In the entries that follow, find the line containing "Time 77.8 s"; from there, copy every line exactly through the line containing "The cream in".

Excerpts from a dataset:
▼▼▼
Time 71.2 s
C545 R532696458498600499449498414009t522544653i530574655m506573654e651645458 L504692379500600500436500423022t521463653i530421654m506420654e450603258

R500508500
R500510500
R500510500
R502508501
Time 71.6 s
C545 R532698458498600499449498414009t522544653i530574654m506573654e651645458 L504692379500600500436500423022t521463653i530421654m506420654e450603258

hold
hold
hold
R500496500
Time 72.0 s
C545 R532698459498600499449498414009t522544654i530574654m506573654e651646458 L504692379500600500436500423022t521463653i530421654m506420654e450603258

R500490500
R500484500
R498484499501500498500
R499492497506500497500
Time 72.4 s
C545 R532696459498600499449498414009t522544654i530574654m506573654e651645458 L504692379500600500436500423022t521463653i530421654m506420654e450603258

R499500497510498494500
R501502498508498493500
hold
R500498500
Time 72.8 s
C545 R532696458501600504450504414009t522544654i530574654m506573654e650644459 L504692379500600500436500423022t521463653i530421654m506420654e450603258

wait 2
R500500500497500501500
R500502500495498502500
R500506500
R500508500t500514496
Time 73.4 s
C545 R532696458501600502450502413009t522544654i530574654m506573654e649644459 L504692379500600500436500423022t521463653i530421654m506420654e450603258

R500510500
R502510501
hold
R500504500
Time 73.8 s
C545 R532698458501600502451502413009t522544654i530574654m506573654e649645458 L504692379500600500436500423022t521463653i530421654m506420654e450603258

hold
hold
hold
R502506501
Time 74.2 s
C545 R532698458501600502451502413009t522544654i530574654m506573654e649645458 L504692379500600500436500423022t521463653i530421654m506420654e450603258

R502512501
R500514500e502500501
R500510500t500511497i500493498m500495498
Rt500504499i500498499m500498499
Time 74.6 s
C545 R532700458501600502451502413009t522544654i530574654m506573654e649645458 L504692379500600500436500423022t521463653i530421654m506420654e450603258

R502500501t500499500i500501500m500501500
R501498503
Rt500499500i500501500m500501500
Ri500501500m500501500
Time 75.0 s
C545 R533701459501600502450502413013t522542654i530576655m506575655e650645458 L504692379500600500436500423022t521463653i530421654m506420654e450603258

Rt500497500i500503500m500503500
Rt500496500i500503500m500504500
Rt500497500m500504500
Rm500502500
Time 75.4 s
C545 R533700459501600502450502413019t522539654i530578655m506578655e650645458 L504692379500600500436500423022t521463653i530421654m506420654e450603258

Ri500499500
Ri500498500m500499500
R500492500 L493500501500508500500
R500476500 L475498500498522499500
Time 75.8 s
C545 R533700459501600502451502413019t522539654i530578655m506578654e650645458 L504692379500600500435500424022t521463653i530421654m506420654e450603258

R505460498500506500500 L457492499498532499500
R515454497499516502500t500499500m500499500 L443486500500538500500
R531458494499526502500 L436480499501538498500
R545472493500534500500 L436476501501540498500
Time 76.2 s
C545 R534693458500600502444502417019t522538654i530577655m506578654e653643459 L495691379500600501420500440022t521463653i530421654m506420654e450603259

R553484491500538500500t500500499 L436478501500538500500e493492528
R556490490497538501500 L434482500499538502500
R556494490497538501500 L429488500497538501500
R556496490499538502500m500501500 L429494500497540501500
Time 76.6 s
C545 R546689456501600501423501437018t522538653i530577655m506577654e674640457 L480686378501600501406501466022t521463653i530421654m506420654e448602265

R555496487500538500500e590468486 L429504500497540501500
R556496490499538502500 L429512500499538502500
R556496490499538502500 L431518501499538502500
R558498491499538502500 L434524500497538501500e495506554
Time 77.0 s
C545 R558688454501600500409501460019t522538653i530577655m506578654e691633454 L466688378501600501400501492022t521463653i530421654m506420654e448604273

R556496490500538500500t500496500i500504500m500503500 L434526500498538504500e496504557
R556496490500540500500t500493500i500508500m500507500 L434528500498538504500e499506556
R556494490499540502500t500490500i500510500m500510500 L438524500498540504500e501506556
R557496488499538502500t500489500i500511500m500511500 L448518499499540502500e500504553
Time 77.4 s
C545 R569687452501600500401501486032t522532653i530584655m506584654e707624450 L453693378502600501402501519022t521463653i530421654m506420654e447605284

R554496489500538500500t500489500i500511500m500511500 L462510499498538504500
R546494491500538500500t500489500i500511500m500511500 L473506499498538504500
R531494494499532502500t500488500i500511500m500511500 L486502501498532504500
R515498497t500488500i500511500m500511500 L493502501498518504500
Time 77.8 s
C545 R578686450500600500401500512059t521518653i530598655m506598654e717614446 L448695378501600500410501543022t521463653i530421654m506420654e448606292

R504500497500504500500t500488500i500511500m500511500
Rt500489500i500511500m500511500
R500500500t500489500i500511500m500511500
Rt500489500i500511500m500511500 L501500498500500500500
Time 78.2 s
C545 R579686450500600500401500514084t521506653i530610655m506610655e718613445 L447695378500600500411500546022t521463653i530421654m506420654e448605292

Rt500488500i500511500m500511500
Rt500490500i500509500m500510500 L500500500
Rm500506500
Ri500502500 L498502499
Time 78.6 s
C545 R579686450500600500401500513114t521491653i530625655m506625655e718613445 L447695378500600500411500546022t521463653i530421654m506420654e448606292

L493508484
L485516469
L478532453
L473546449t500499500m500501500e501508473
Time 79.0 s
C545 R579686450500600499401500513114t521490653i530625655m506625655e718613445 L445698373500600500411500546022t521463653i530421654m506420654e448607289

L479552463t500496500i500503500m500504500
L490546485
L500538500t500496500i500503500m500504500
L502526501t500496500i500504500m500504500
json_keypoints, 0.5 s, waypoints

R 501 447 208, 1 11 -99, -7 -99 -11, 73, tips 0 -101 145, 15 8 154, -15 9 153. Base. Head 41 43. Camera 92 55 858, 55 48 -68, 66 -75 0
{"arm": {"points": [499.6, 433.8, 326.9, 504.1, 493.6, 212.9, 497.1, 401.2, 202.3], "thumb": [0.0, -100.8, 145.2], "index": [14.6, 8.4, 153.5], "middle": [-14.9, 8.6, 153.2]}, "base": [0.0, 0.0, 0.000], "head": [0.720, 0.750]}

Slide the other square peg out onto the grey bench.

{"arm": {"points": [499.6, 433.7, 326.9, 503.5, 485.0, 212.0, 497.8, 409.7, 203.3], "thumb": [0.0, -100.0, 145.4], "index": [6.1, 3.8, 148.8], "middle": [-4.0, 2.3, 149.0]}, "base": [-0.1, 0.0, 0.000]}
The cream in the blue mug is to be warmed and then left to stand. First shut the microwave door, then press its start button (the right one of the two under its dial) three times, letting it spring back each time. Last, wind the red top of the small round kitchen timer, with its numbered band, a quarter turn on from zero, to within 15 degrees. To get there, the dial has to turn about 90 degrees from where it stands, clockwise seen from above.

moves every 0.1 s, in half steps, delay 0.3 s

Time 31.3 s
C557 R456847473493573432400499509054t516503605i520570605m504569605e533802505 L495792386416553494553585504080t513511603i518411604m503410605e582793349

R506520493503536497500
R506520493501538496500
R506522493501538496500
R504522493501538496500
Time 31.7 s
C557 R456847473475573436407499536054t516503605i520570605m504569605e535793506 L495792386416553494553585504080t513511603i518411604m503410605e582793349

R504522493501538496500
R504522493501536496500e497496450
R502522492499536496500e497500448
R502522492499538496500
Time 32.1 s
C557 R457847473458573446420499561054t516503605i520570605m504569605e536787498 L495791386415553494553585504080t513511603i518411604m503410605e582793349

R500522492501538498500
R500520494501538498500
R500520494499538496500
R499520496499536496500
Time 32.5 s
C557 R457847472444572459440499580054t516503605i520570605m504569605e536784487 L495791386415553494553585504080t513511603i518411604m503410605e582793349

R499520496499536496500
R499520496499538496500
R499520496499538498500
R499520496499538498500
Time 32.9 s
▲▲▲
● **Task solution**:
Time 77.8 s
C545 R578686450500600500401500512059t521518653i530598655m506598654e717614446 L448695378501600500410501543022t521463653i530421654m506420654e448606292

R504500497500504500500t500488500i500511500m500511500
Rt500489500i500511500m500511500
R500500500t500489500i500511500m500511500
Rt500489500i500511500m500511500 L501500498500500500500
Time 78.2 s
C545 R579686450500600500401500514084t521506653i530610655m506610655e718613445 L447695378500600500411500546022t521463653i530421654m506420654e448605292

Rt500488500i500511500m500511500
Rt500490500i500509500m500510500 L500500500
Rm500506500
Ri500502500 L498502499
Time 78.6 s
C545 R579686450500600500401500513114t521491653i530625655m506625655e718613445 L447695378500600500411500546022t521463653i530421654m506420654e448606292

L493508484
L485516469
L478532453
L473546449t500499500m500501500e501508473
Time 79.0 s
C545 R579686450500600499401500513114t521490653i530625655m506625655e718613445 L445698373500600500411500546022t521463653i530421654m506420654e448607289

L479552463t500496500i500503500m500504500
L490546485
L500538500t500496500i500503500m500504500
L502526501t500496500i500504500m500504500
json_keypoints, 0.5 s, waypoints

R 501 447 208, 1 11 -99, -7 -99 -11, 73, tips 0 -101 145, 15 8 154, -15 9 153. Base. Head 41 43. Camera 92 55 858, 55 48 -68, 66 -75 0
{"arm": {"points": [499.6, 433.8, 326.9, 504.1, 493.6, 212.9, 497.1, 401.2, 202.3], "thumb": [0.0, -100.8, 145.2], "index": [14.6, 8.4, 153.5], "middle": [-14.9, 8.6, 153.2]}, "base": [0.0, 0.0, 0.000], "head": [0.720, 0.750]}

Slide the other square peg out onto the grey bench.

{"arm": {"points": [499.6, 433.7, 326.9, 503.5, 485.0, 212.0, 497.8, 409.7, 203.3], "thumb": [0.0, -100.0, 145.4], "index": [6.1, 3.8, 148.8], "middle": [-4.0, 2.3, 149.0]}, "base": [-0.1, 0.0, 0.000]}
The cream in the blue mug is to be warmed and then left to stand. First shut the microwave door, then press its start button (the right one of the two under its dial) three times, letting it spring back each time. Last, wind the red top of the small round kitchen timer, with its numbered band, a quarter turn on from zero, to within 15 degrees. To get there, the dial has to turn about 90 degrees from where it stands, clockwise seen from above.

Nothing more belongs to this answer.